Court of Appeal maintains Uwera Nsenga’s 20-year Jail Sentence

Court of Appeal upholds Jackline Uwera Nsenga's 20-year jail sentence; File

The Court of Appeal in Kampala has upheld the 20-year sentence handed to Jackline Uwera Nsenga by the High Court over the murder of her husband, Juvenal Nsenga.

Three justices of the Court of Appeal including Alphonse Owiny-Dollo, Elizabeth Musoke and Cheborion Barishaki ruled that there was nothing that would warrant overturning the lower court’s earlier decision.

In 2014, Justice Duncan Gaswaga sentenced Nsenga to 20 years’ imprisonment after being found guilty of knocking dead her husband as the climax of their domestic wrangles prompting her to appeal against the sentence. The then presiding judge Duncan Gaswaga ruled that based on the evidence presented before court, Nsenga could not have knocked her husband accidentally as claimed. According to the judge, prosecution proved beyond reasonable doubt that the accident which claimed Nsenga’s life was aforethought.
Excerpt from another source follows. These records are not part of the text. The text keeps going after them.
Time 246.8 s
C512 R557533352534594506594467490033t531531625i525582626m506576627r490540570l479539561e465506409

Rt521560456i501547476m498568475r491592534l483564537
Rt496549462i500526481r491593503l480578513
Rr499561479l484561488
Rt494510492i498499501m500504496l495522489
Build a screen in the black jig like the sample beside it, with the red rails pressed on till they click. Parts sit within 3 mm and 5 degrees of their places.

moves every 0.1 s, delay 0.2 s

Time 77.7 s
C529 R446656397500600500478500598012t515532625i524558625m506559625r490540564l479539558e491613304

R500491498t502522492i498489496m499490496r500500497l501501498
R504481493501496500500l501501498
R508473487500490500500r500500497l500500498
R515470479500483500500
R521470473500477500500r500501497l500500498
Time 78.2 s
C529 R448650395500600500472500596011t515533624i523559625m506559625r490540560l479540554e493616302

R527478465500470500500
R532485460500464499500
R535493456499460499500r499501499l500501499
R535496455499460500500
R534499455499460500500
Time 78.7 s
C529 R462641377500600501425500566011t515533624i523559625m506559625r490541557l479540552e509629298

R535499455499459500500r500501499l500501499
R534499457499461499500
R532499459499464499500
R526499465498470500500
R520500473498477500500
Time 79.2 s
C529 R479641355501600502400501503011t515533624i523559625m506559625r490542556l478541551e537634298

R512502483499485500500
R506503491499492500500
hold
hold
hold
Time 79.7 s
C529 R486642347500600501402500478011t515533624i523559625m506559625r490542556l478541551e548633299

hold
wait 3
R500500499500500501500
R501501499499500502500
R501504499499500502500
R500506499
“We state that the learned trial judge was alive to the law on malice aforethought, he considered the facts in issue in the present case and addressed the evidence on each of the facts in issue before coming up to the correct decision to convict the appellant,” the judges ruled today.

The trio explained that evidence adduced during trial indicated that there was no evidence to prove that by knocking dead her husband, Nsenga’s actions were accidental as she had said in her appeal.

The judges however noted that everything points to a premeditated murder by Nsenga against her husband after having misunderstandings in their marriage.

“We take the view that the appellant’s conduct in ramming into the gate which the deceased was opening for her was not accidental. It is immaterial that the appellant didn’t know that it was the deceased who was opening the gate as we would still have found her guilty of murder.” the judges added.

The judges of the Court of Appeal insisted that there was malice when Jackie Nsenga knocked dead her husband, noting that it cannot be proved directly by rather through circumstantial evidence as was done by the trial judge.

The also noted that the manner in which the deceased was repeatedly overran with the vehicle which resulted into his death also pointed to malice by Nsenga.

“Our analysis has shown that the offense of which the appellant was charged was proven beyond reasonable doubt. We therefor e conclude that any point which was wrongly decided by the trial judge did not occasion a miscarriage of justice. Accordingly, the trial court’s decision to convict the appellant of the offence of murder contrary to section 188 and 189 of the Penal Code Act, cap 120 and to sentence her to 20 years imprisonment for that conviction is affirmed,” the judges ruled.